Os gênios do Oscar não conhecem Jorge Drexler, e você?

Em 2005, um doutor em otorrinolaringologia assistiu, sentado numa confortável poltrona e vestido de fraque, à tentativa de homicídio de uma canção sua praticada pelo ator espanhol Antonio Banderas e o guitarrista mexicano Carlos Santana. A vítima foi a música Al Outro lado del Rio, literalmente executada pela dupla durante a cerimônia do Oscar.

Atenção, tirem as crianças da sala.


A canção, tema do filme “Diários de Motocicleta”, concorreu e venceu (seguramente porque a votação já estava encerrada antes do desastroso dueto) na categoria melhor canção original. O médico uruguaio Jorge Drexler não pôde cantar sua música, porque para os organizadores da festa ele era uma figura desconhecida no mundo. (Walter Salles critica decisão)
Ao subir ao palco para receber sua estátua, Jorge Drexler tomou o pulso da vítima e viu que ainda havia sinais vitais. Aproximou-se do microfone e, em vez do tradicional discurso de agradecimento, devolveu a vida à sua criação, ao cantá-la.
(Aqui, em entrevista à Rádio Eldorado, o músico conta como foi o convite para fazer a trilha do filme e fala do discurso musicado).

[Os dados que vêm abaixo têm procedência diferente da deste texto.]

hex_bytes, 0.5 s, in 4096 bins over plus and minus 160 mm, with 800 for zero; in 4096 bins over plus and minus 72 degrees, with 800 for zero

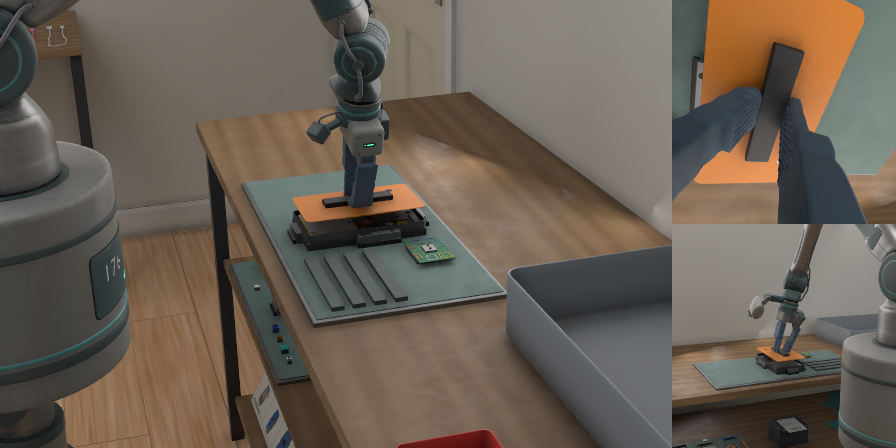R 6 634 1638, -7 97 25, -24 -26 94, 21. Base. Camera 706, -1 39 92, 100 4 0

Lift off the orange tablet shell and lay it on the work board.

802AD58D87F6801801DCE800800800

O episódio do Oscar reflete a dificuldade que este uruguaio de 45 anos encontrou (e ainda encontra) para ser ouvido. Afinal, se a América do Sul é coadjuvante dentro do mercado financeiro da música, o Uruguai praticamente não existe.
Com a paciência e a destreza de um artesão, Drexler foi aos poucos traçando sua carreira, sem se importar muito com cifras e contratos. É músico desde sempre (aos quatro anos começou a tocar piano), mas antes de viver disso foi salva vidas e médico. Também se arriscou na literatura (ganhou um concurso na época de estudante e recebeu o prêmio das mãos de Eduardo Galeano) e no teatro – já como compositor.
Na metade dos anos 90, Drexler, já medianamente conhecido e respeitado no Rio da Prata, costumava abrir shows de gente graúda (entre elas, dois brasileiros: Caetano e João Bosco) quando se apresentavam no Uruguai. Foi graças a um empurrão de uma delas que a carreira do uruguaio decolou. Depois de abrir um show do espanhol Joaquim Sabina em Montevidéu, Drexler recebeu o convite para repetir a dose em Madri. Foi para fazer três shows, mas já está por lá faz 15 anos.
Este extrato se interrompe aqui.